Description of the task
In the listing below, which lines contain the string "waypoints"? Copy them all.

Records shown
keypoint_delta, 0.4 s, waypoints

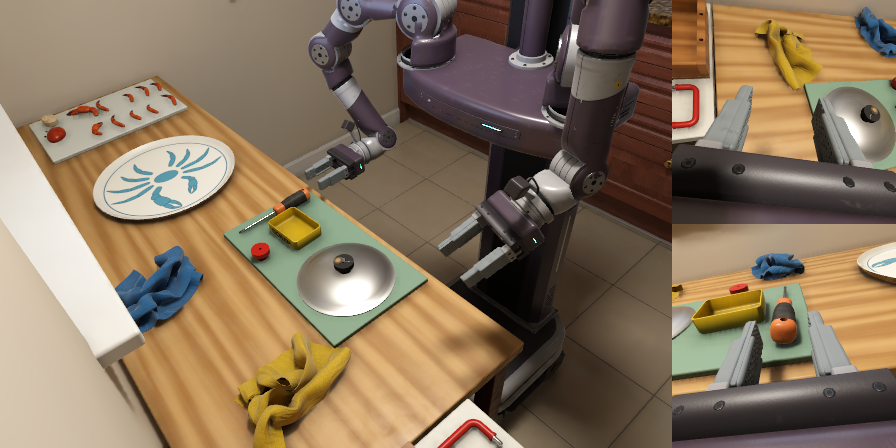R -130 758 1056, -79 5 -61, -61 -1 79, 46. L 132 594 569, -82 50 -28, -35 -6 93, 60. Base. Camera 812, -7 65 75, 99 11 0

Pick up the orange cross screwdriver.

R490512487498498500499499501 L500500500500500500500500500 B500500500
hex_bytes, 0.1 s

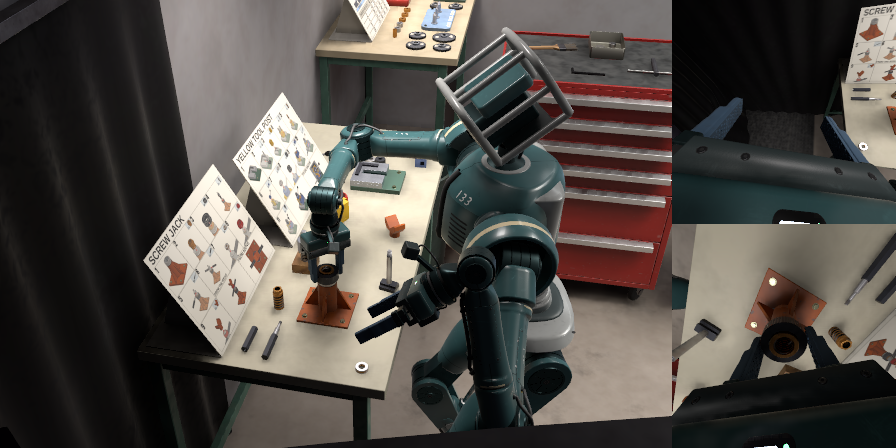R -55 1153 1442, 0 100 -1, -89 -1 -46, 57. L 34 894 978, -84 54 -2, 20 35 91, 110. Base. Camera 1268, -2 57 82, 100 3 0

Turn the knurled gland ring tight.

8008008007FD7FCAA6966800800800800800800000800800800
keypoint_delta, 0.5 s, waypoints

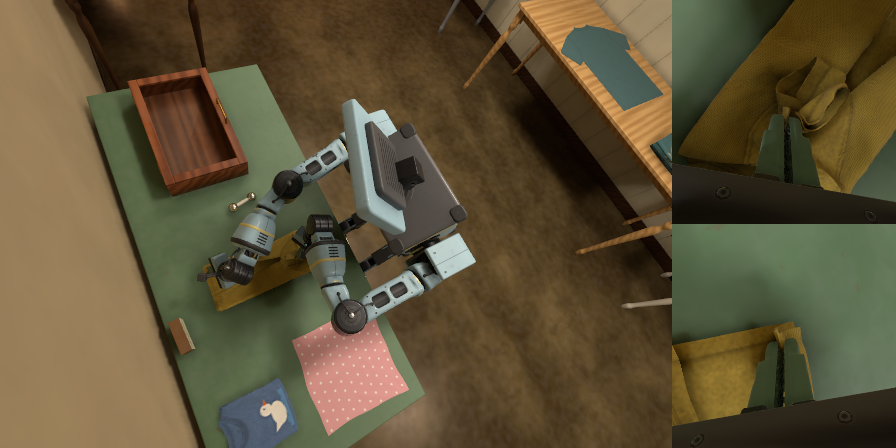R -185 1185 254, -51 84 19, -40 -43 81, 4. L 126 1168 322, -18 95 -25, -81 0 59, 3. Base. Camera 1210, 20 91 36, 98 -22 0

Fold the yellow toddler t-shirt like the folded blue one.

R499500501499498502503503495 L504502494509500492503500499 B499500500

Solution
keypoint_delta, 0.4 s, waypoints
keypoint_delta, 0.5 s, waypoints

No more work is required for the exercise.